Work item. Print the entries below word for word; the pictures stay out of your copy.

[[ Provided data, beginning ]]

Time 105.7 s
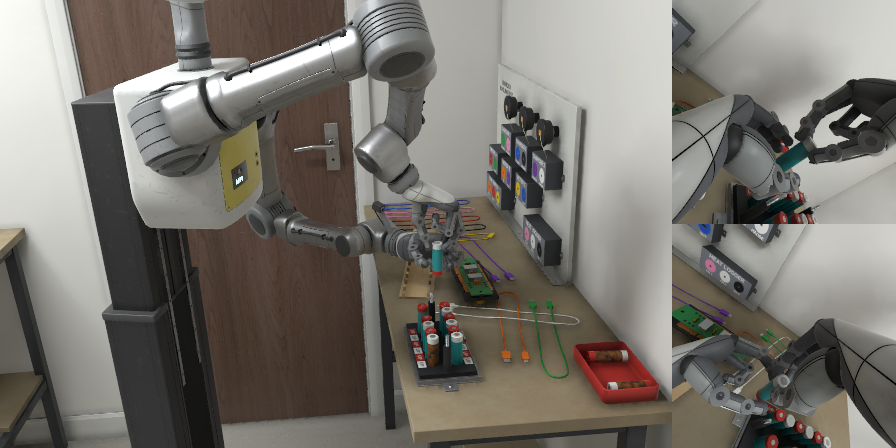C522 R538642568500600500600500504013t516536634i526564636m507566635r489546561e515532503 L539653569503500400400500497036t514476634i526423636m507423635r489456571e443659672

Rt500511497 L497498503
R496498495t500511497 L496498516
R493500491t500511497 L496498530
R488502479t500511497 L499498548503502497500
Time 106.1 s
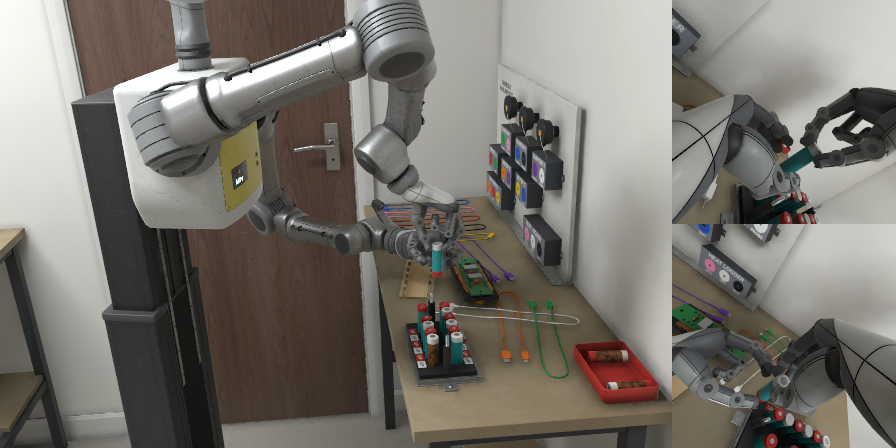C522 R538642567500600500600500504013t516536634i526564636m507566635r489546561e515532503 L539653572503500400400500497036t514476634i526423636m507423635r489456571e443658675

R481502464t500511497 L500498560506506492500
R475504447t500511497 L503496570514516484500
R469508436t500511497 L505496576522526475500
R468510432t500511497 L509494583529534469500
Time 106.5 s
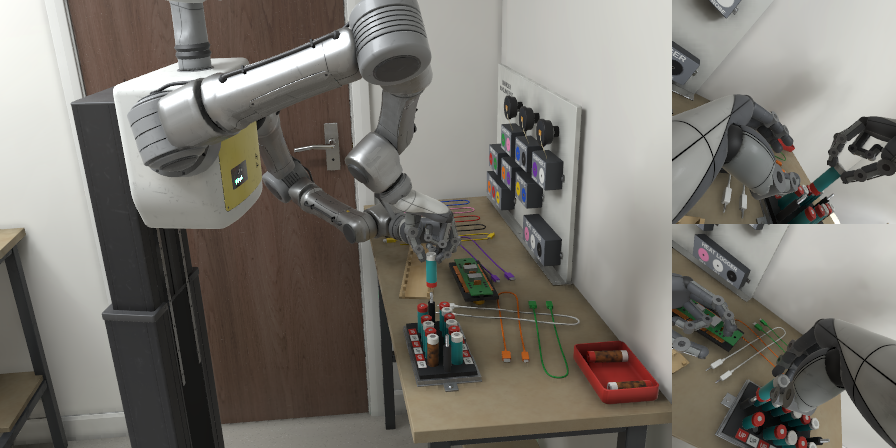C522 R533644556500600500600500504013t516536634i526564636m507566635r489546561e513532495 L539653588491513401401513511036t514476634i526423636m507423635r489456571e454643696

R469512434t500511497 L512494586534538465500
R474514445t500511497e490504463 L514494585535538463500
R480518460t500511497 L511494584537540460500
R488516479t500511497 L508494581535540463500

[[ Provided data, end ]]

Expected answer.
Time 105.7 s
C522 R538642568500600500600500504013t516536634i526564636m507566635r489546561e515532503 L539653569503500400400500497036t514476634i526423636m507423635r489456571e443659672

Rt500511497 L497498503
R496498495t500511497 L496498516
R493500491t500511497 L496498530
R488502479t500511497 L499498548503502497500
Time 106.1 s
C522 R538642567500600500600500504013t516536634i526564636m507566635r489546561e515532503 L539653572503500400400500497036t514476634i526423636m507423635r489456571e443658675

R481502464t500511497 L500498560506506492500
R475504447t500511497 L503496570514516484500
R469508436t500511497 L505496576522526475500
R468510432t500511497 L509494583529534469500
Time 106.5 s
C522 R533644556500600500600500504013t516536634i526564636m507566635r489546561e513532495 L539653588491513401401513511036t514476634i526423636m507423635r489456571e454643696

R469512434t500511497 L512494586534538465500
R474514445t500511497e490504463 L514494585535538463500
R480518460t500511497 L511494584537540460500
R488516479t500511497 L508494581535540463500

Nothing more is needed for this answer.